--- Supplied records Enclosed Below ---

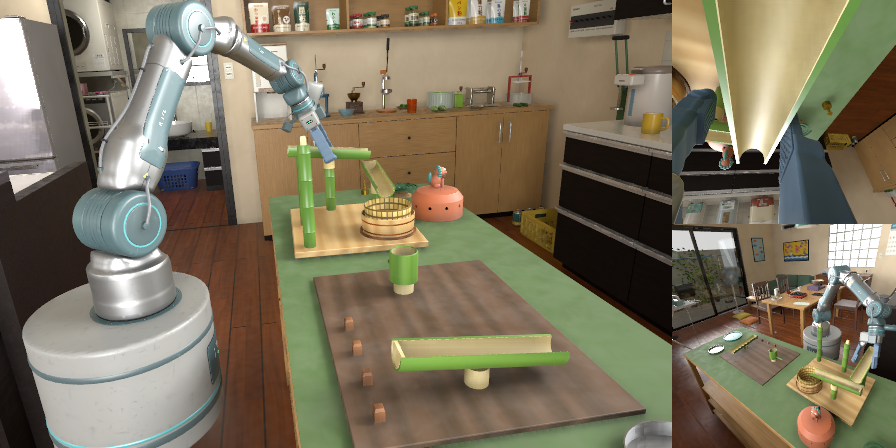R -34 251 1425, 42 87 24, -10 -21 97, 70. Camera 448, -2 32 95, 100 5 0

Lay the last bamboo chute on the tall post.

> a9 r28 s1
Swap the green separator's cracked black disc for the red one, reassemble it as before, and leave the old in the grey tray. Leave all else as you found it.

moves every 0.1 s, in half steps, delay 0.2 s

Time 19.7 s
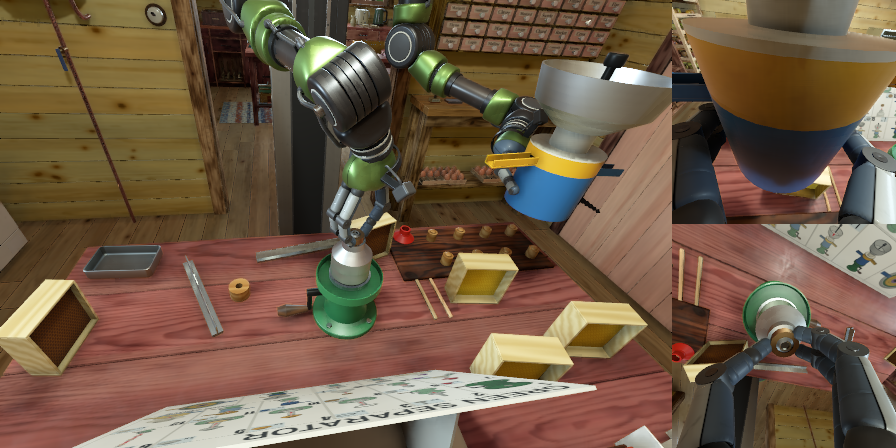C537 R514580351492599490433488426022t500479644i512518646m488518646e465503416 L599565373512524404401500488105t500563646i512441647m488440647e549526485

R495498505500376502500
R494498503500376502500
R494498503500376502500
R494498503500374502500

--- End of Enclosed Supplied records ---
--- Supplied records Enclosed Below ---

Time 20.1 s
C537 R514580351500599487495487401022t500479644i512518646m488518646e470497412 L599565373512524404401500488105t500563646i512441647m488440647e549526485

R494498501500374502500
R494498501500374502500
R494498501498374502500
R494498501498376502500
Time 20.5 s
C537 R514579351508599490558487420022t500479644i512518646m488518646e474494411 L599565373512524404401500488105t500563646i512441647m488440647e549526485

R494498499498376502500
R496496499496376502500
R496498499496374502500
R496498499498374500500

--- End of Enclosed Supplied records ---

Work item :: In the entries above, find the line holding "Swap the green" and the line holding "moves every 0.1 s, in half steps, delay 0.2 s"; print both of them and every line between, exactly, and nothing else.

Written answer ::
Swap the green separator's cracked black disc for the red one, reassemble it as before, and leave the old in the grey tray. Leave all else as you found it.

moves every 0.1 s, in half steps, delay 0.2 s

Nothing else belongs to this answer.